During his tenure at UNC Chapel Hill Dr. Wallen established the robotic urology program and served as Vice Chair of Education, Urology Program Director, Director of the UNC Men’s Health Program, member of the UNC Lineberger Comprehensive Cancer Center, and Medical Director of the UNC System Supply Chain. An acclaimed educator in the field, Dr. Wallen was awarded the national American Urological Association’s (AUA) “Teacher of the Year” Award, and in 2020 was elected the Chair of the ACGME Residency Review Committee for Urology. In 2021, Dr. Wallen received the UNC School of Medicine Academy of Educators Lifetime Achievement Award in Medical Education, which recognized his 20+ years of sustained excellence in teaching and mentoring medical students, residents, and fellows.
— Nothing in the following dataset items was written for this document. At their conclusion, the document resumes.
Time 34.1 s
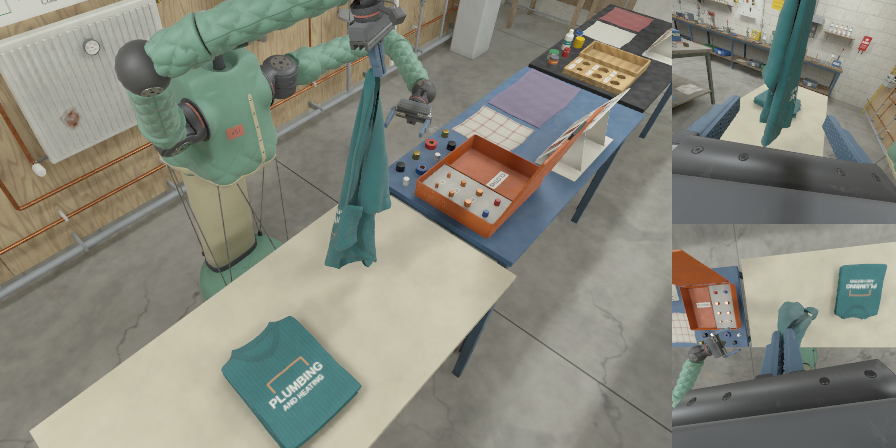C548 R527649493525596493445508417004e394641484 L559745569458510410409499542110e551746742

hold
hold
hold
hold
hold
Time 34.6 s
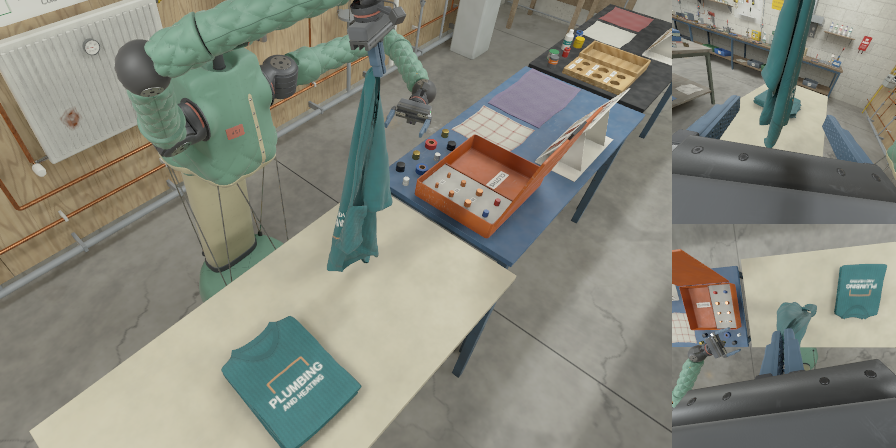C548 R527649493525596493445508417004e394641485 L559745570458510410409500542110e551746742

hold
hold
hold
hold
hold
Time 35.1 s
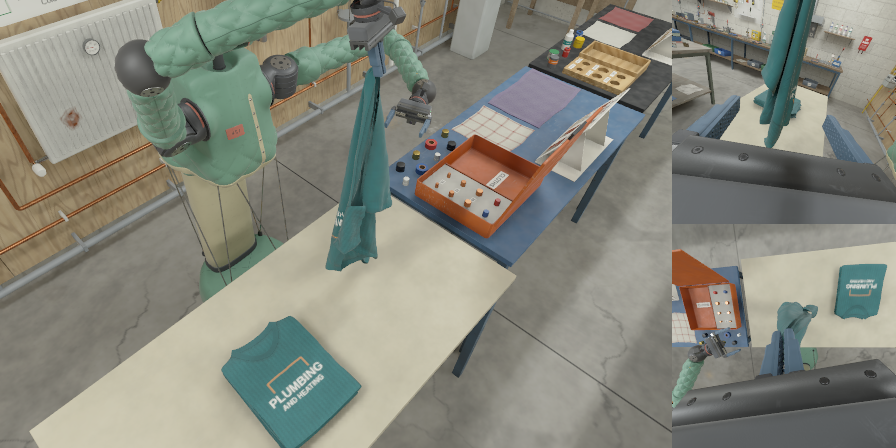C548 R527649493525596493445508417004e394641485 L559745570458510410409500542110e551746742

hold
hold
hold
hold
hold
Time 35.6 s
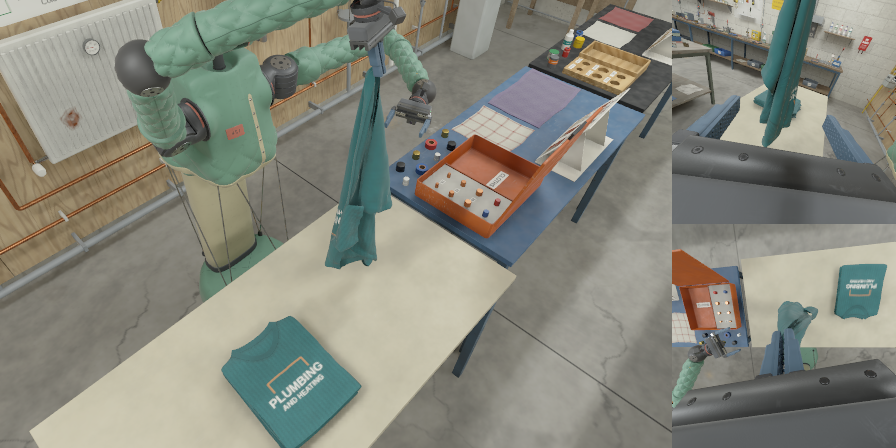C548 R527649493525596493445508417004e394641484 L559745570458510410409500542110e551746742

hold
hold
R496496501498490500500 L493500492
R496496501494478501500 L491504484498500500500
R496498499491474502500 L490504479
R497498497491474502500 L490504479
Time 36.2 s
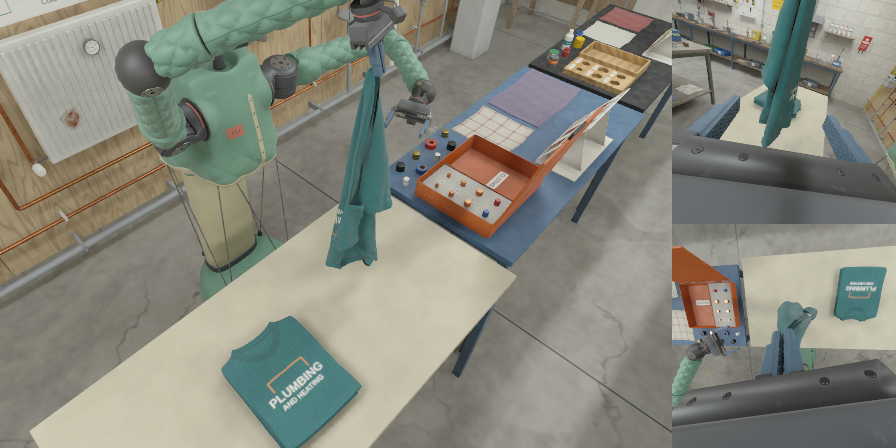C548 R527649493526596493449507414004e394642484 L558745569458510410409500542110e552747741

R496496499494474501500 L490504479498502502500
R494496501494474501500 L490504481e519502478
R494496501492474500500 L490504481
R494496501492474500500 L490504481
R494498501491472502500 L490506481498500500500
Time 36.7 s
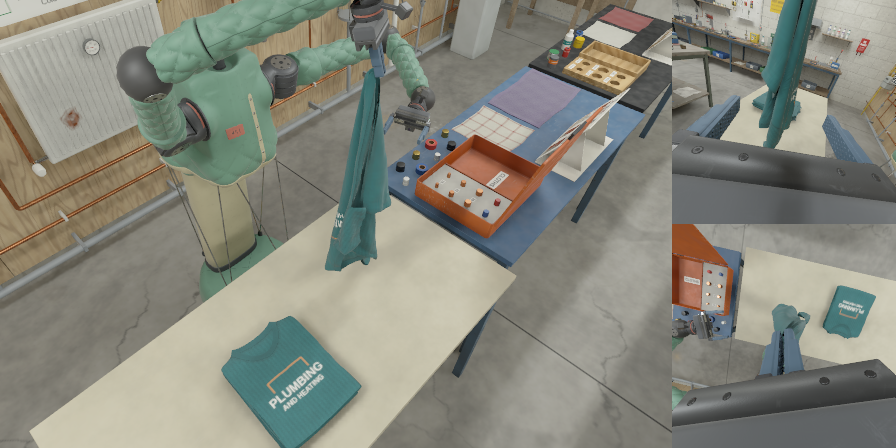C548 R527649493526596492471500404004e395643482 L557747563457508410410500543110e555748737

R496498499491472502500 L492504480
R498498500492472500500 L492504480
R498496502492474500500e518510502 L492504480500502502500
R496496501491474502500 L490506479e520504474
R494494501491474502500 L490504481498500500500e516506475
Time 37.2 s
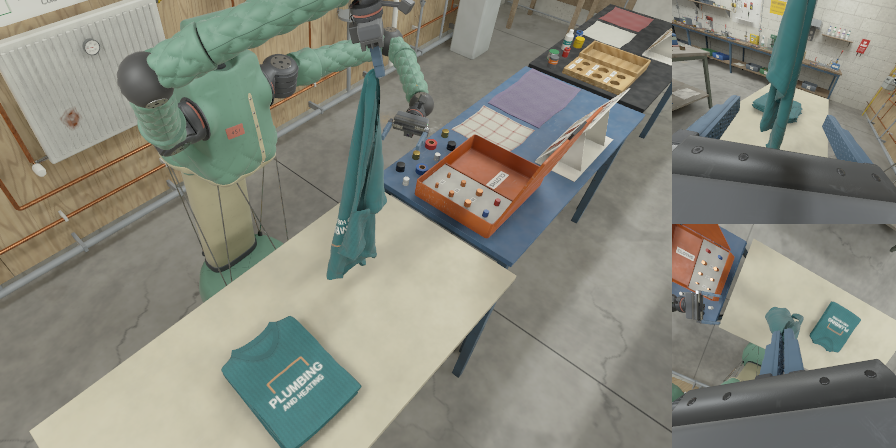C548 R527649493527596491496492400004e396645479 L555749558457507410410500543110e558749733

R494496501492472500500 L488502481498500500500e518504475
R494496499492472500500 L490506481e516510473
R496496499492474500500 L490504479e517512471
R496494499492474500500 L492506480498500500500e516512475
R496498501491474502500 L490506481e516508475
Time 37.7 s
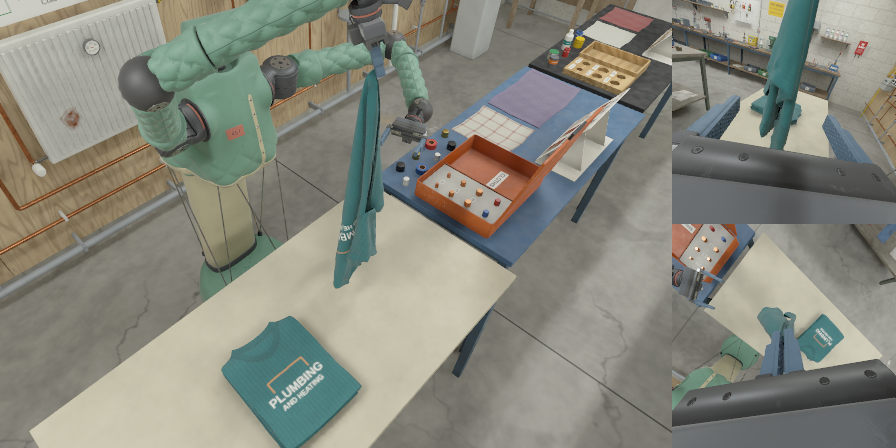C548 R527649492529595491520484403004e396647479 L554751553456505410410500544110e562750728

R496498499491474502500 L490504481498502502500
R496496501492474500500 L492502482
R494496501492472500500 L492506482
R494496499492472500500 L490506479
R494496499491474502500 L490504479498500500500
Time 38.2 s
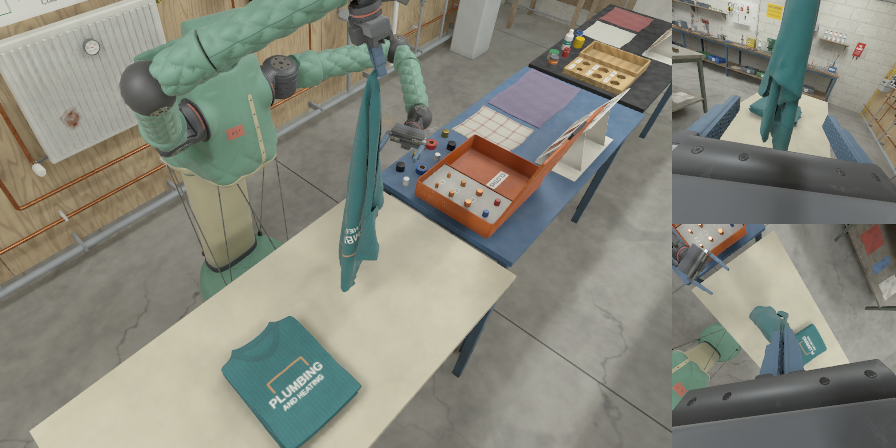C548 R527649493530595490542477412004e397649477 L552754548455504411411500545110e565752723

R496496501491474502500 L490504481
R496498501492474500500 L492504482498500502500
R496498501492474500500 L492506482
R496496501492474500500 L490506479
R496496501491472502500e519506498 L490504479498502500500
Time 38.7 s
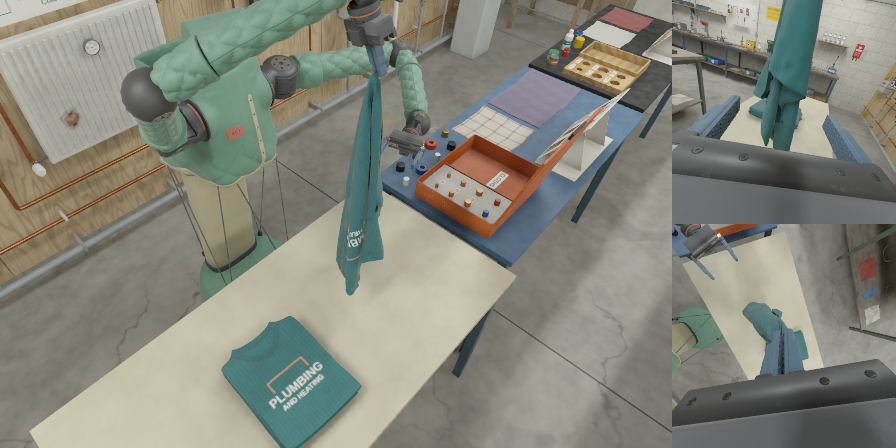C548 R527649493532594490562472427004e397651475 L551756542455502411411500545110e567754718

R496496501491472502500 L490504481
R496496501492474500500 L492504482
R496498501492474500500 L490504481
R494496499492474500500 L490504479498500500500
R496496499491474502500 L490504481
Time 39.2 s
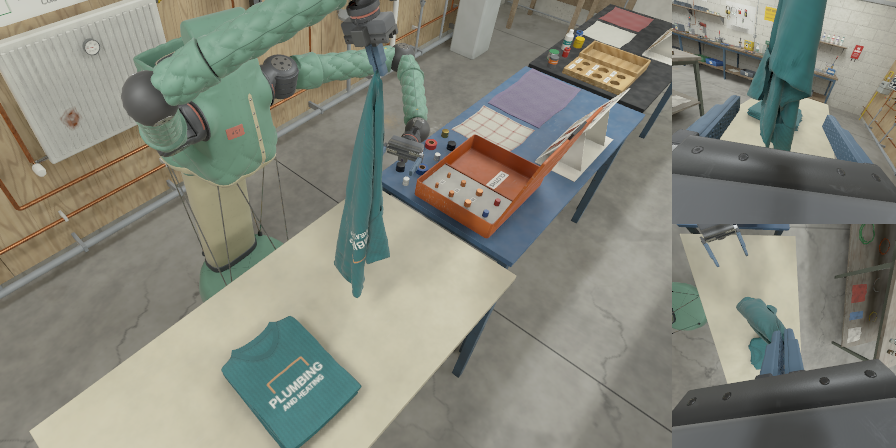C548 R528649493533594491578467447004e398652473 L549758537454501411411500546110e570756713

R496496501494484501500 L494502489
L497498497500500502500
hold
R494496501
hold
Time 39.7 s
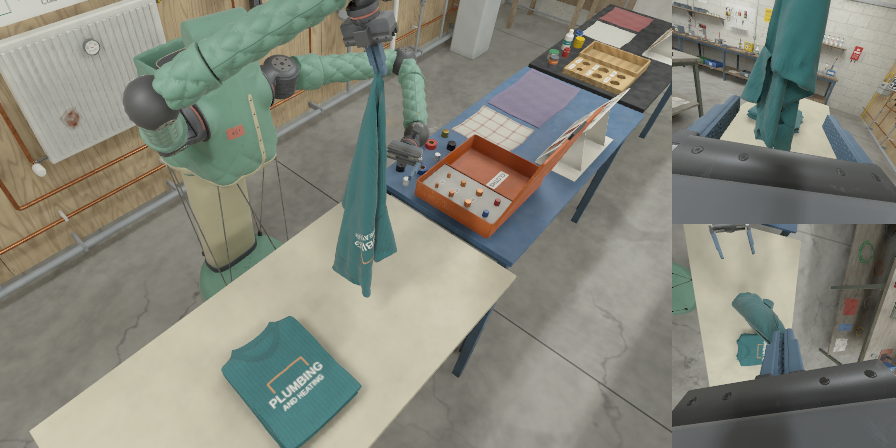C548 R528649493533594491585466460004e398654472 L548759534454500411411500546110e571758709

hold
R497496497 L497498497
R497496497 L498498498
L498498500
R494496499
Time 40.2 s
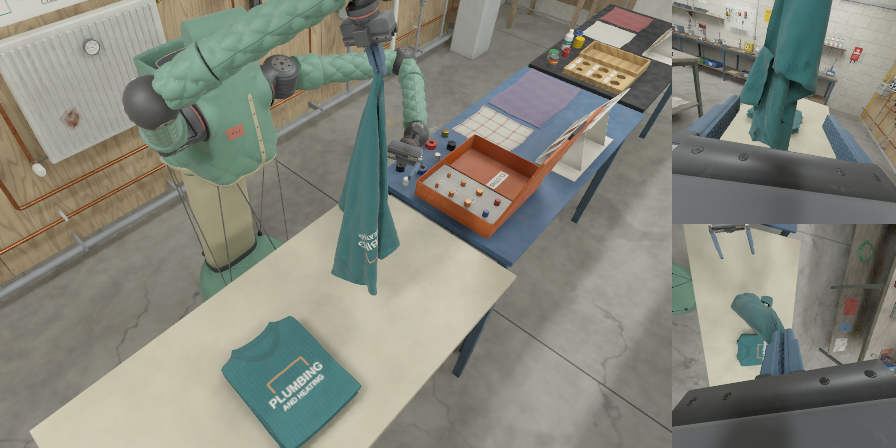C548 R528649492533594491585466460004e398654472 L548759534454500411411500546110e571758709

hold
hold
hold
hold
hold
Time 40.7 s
Dr. Wallen’s commitment to global health has taken him to Cuba and China on multiple visiting professorships. He was part of the development of the UNC Project Malawi, establishing an elective rotation for urology residents to experience healthcare delivery in Malawi, starting in 2017.

Dr. Wallen is the author of over 150 publications and book chapters. He has presented his research nationally and internationally. He is certified by the American Board of Urology, is a fellow of the American College of Surgeons, and is a member of the American Urological Association, the Society of Academic Urology, the Society of Urologic Oncology, and the Endourologic Society.